Au-delà, la France appelle à une relance du processus de paix au Proche-Orient, avec pour objectif l’établissement de deux États, Israël et la Palestine, vivant côte à côte dans la paix et la sécurité, au sein de frontière reconnues, conformément au droit international et dans le cadre des paramètres internationalement agréés ».

La France semble incapable de soutenir Israël dans son droit de légitime défense. Du reste, que vaut ce prétendu droit à la sécurité s’il ne permet pas de riposter en cas d’attaque ? Le Quai d’Orsay renvoie Israël et le Hamas dos-à-dos, comme si l’on pouvait mettre sur le même  plan un Etat démocratique et une organisation terroriste, désignant indistinctement ceux qui se défendent et ceux qui agressent. Ce que le ministère des Affaires étrangères refuse d’admettre, c’est la responsabilité du Hamas et du Jihad islamique qui ont commis un crime de guerre en ciblant délibérément des zones habitées. Israël n’avait pas d’autre choix que de riposter.

Si les 700 roquettes avaient été tirées sur un autre pays, nul doute que la condamnation du Quai aurait été bien plus ferme et plus franche face à l’intensité de l’offensive. Un deux poids deux mesures insupportable. Est-il trop difficile pour la France d’admettre que les Israéliens sont victimes du terrorisme palestinien ?

Pas une fois, pas une, le « Hamas » apparaît dans la déclaration. Or il est la cause du conflit à Gaza. Il est responsable de la misère du peuple qu’il prétend défendre et des guerres avec Israël qu’il a provoquées.

Si la France veut faire œuvre utile au Moyen-Orient, elle doit absolument faire preuve de lucidité. Sans vérité et sans justice – et cela vaut pour ceux qui se veulent médiateurs dans ce conflit, la paix ne restera qu’une chimère. Les innombrables provocations et actions criminelles des organisations terroristes palestiniennes doivent être condamnées sans détour et avec la plus grande fermeté car les abstractions sémantiques employées par le Quai pour les désigner ne font que les conforter dans leurs aspirations à détruire Israël.

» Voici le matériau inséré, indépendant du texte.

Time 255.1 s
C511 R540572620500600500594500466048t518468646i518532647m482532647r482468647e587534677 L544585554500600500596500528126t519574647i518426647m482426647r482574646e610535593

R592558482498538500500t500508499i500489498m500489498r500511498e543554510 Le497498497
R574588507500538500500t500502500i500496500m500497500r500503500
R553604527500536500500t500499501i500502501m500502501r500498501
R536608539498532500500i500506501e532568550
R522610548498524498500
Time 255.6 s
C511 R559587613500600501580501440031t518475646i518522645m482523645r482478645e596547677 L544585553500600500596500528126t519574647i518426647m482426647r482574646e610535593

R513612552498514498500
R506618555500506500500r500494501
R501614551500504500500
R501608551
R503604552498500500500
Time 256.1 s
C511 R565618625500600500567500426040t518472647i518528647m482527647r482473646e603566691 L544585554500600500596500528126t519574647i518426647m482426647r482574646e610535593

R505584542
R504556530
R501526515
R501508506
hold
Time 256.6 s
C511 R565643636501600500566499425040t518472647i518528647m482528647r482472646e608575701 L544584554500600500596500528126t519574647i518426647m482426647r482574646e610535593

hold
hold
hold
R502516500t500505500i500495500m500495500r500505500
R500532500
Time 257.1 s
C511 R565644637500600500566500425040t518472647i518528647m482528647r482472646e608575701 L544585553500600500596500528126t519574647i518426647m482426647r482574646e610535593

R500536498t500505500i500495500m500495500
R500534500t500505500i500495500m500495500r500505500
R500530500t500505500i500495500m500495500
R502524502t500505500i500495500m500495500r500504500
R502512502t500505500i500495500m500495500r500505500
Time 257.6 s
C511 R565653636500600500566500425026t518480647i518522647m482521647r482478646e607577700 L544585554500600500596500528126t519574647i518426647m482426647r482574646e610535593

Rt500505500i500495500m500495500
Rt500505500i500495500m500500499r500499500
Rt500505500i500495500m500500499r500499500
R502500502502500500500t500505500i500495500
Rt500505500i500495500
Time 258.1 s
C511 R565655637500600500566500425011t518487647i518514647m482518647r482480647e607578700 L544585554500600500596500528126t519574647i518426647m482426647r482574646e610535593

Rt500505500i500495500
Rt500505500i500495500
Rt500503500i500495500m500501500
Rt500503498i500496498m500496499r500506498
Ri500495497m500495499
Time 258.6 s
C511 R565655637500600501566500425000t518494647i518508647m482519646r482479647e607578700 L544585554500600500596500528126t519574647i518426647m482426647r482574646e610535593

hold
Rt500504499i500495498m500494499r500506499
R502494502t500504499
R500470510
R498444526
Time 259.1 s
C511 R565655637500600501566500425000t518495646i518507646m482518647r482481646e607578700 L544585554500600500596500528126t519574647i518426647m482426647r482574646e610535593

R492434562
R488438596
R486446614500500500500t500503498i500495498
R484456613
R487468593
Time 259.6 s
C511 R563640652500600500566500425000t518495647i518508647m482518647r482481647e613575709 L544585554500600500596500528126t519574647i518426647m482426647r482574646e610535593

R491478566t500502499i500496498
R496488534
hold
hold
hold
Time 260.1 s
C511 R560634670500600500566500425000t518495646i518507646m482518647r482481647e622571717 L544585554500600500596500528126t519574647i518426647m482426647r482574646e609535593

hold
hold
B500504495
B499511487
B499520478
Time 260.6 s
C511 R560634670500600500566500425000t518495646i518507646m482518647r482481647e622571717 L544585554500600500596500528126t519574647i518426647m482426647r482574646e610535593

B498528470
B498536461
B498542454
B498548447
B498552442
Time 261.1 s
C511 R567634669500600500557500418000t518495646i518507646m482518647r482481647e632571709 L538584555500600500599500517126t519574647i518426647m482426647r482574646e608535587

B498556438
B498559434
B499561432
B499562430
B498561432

Le conflit à Gaza de ces derniers jours a mis à mal la diplomatie française. Alors qu’elle avait l’opportunité de soutenir son allié israélien, elle s’est contentée d’une réaction mitigée où une fois encore elle a mis en avant l’urgence de parvenir à une solution à deux Etats qui n’aura pourtant aucune chance de voir le jour tant que les factions palestiniennes, qui ne reconnaissent pas Israël, feront usage de la violence et du terrorisme.